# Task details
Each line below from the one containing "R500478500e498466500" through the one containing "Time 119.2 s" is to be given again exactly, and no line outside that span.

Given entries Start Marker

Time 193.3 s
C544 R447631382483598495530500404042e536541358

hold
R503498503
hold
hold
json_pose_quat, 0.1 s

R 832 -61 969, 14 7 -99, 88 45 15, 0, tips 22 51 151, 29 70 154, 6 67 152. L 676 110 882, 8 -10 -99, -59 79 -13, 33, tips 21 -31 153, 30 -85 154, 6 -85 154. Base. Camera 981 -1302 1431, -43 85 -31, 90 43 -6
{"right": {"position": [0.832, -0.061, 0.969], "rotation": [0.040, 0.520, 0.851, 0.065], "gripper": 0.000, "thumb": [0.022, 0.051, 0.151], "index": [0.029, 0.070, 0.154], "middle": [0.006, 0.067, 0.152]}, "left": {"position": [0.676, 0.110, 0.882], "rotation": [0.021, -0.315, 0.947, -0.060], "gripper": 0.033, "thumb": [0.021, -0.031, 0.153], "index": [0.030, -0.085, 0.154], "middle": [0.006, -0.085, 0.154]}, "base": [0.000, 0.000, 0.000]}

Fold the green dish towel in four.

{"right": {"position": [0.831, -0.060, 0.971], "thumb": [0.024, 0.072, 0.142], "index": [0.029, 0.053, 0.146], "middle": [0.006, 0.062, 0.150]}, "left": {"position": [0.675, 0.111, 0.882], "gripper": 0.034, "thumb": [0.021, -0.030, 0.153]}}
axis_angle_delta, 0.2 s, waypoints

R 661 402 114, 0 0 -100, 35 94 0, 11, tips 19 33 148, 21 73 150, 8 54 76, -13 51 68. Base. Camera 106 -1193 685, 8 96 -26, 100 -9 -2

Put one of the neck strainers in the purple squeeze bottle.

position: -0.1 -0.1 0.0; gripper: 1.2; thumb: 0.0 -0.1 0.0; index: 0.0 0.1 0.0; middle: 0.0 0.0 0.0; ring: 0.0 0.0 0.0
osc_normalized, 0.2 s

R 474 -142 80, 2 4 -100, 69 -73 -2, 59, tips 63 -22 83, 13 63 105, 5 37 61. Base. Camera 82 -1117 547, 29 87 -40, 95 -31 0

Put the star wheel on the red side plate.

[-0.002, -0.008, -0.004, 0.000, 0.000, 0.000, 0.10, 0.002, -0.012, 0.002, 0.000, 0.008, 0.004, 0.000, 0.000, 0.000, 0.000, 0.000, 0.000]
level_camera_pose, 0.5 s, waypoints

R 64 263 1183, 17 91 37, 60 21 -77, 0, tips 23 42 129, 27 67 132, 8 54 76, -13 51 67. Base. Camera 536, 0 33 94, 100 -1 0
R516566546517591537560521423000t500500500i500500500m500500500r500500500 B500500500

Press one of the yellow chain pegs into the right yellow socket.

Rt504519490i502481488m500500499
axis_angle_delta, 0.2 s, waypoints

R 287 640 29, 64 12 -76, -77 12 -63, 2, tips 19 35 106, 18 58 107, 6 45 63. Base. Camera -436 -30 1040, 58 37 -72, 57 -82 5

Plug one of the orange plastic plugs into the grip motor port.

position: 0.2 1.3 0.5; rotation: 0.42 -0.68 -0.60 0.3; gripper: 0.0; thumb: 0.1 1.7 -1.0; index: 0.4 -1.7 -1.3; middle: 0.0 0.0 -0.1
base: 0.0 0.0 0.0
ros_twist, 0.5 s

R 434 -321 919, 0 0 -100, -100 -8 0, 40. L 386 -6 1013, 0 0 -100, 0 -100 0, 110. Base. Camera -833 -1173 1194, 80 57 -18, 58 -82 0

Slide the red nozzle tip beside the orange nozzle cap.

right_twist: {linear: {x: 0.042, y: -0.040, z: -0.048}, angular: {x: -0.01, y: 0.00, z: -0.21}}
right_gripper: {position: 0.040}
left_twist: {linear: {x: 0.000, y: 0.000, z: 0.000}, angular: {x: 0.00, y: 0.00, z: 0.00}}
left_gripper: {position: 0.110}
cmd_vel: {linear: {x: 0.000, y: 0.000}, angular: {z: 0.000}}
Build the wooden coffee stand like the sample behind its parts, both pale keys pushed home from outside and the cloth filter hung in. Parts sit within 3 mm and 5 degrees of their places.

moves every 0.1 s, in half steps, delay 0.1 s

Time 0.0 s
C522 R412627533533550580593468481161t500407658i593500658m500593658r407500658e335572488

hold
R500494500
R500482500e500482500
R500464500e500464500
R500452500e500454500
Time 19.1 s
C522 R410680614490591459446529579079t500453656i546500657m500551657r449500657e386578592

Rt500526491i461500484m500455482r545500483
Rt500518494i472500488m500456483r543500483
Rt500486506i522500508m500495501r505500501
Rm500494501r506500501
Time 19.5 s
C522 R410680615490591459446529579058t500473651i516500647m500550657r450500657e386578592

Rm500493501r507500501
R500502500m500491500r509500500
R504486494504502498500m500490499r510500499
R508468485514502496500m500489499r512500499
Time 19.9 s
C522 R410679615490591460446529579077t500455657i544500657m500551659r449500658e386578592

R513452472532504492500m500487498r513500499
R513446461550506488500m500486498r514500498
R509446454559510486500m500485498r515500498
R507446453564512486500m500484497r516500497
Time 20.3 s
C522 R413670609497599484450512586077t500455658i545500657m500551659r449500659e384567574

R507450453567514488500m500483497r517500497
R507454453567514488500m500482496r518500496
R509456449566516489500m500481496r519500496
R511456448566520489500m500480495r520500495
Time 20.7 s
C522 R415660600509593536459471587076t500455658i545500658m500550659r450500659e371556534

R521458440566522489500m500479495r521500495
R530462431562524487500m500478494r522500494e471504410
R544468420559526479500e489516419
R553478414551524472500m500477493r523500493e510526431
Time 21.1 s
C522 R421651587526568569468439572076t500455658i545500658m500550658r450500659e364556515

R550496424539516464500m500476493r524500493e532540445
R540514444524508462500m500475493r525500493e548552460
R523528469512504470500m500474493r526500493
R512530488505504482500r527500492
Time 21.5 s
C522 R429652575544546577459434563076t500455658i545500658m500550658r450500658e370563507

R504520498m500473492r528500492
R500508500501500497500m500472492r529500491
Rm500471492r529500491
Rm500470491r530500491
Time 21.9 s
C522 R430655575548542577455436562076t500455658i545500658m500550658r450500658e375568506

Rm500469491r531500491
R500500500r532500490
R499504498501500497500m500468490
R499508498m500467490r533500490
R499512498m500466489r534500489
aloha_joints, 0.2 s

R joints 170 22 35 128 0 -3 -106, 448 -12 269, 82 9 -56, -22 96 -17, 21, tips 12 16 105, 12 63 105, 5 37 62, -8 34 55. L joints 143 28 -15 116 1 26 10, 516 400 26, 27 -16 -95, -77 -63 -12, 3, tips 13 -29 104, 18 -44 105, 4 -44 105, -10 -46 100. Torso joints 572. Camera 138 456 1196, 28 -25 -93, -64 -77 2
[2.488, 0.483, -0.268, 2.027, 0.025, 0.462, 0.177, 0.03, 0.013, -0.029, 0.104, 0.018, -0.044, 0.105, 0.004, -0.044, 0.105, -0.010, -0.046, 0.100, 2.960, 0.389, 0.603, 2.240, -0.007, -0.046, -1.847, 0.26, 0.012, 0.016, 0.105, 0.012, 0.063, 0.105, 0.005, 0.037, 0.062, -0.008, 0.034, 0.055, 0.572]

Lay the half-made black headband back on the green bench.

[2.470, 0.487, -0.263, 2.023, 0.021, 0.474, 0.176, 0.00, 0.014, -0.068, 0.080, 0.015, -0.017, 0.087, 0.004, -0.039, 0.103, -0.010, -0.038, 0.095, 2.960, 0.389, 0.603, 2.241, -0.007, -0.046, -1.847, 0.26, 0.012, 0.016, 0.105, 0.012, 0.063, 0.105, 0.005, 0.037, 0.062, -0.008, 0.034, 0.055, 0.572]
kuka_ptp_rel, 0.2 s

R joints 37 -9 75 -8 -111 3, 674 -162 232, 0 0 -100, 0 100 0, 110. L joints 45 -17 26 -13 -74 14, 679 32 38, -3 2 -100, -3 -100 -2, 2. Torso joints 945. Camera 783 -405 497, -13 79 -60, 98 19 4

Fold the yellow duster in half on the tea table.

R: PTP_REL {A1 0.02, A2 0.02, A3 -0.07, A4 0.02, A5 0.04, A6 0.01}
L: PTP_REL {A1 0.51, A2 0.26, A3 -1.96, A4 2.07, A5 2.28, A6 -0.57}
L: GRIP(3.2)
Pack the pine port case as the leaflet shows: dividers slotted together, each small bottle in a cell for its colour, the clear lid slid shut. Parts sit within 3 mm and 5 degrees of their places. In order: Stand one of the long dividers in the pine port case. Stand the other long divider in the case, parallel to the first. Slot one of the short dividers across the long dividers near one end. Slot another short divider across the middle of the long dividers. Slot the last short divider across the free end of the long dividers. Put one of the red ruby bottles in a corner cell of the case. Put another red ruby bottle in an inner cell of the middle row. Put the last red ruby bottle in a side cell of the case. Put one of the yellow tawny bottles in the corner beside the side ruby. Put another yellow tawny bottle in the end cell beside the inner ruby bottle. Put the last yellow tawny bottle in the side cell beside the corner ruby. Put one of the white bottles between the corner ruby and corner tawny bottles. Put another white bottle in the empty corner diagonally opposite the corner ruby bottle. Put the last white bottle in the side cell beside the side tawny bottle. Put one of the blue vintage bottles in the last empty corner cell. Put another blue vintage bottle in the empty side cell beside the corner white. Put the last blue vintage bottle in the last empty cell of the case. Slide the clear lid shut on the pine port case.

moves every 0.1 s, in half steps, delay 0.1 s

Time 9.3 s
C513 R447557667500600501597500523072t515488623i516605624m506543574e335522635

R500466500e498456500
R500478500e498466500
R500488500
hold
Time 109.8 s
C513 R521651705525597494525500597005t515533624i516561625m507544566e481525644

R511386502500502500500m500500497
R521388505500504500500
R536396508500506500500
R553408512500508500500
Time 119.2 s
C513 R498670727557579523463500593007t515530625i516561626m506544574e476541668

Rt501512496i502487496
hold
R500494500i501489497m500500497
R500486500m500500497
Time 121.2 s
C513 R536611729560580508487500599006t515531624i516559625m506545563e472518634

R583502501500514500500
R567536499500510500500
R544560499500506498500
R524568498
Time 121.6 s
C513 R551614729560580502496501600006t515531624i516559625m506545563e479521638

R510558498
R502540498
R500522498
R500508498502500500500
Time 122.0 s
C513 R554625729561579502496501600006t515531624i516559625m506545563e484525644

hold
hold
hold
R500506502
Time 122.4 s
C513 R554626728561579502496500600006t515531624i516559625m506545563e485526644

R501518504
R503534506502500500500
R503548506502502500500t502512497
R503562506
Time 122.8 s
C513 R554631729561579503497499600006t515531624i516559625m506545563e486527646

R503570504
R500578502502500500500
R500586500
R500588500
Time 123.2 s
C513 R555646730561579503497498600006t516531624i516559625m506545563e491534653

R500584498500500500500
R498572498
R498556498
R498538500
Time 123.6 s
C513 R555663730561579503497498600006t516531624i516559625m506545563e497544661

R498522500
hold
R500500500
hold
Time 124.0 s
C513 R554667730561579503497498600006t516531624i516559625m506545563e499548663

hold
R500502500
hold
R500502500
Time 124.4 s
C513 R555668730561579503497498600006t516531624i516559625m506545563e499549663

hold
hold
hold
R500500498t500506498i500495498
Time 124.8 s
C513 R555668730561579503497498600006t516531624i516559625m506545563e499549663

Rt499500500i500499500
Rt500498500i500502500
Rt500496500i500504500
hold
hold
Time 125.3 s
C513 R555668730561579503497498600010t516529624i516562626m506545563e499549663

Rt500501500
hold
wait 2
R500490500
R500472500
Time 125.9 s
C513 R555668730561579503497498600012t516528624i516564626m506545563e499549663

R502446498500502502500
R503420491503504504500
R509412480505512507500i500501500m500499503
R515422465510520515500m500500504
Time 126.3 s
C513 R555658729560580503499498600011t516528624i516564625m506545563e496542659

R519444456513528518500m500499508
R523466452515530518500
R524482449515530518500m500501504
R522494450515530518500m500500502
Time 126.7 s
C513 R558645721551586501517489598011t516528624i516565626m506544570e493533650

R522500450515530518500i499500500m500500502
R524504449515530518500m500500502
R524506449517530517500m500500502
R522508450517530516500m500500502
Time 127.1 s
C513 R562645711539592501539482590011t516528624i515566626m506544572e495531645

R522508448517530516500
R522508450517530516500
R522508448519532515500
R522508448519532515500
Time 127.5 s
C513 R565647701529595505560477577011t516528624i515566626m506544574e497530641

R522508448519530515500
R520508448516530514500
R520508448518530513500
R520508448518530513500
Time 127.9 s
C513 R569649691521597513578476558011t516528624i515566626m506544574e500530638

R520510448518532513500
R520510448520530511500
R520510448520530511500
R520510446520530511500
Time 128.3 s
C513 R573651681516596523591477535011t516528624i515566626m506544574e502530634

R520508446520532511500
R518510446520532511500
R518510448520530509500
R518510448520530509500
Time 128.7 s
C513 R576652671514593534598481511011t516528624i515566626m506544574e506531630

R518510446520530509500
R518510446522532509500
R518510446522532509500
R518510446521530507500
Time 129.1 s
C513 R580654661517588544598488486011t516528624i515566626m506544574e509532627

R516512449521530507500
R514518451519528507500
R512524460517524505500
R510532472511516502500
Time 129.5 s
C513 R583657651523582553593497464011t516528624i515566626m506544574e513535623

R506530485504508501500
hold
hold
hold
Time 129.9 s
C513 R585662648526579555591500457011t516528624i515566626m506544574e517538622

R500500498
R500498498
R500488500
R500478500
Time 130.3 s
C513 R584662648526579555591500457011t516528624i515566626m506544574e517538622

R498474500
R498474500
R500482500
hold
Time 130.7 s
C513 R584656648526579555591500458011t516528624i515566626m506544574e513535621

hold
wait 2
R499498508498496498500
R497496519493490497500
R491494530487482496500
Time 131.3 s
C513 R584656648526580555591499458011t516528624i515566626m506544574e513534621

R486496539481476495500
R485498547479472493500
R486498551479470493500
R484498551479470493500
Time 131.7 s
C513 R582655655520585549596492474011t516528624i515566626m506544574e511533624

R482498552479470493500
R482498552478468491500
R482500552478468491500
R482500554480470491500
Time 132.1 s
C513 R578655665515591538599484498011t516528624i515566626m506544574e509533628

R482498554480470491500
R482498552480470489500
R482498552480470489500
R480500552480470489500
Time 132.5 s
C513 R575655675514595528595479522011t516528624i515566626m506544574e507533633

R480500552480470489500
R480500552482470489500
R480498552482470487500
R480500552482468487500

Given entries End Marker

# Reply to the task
R500478500e498466500
R500488500
hold
Time 109.8 s
C513 R521651705525597494525500597005t515533624i516561625m507544566e481525644

R511386502500502500500m500500497
R521388505500504500500
R536396508500506500500
R553408512500508500500
Time 119.2 s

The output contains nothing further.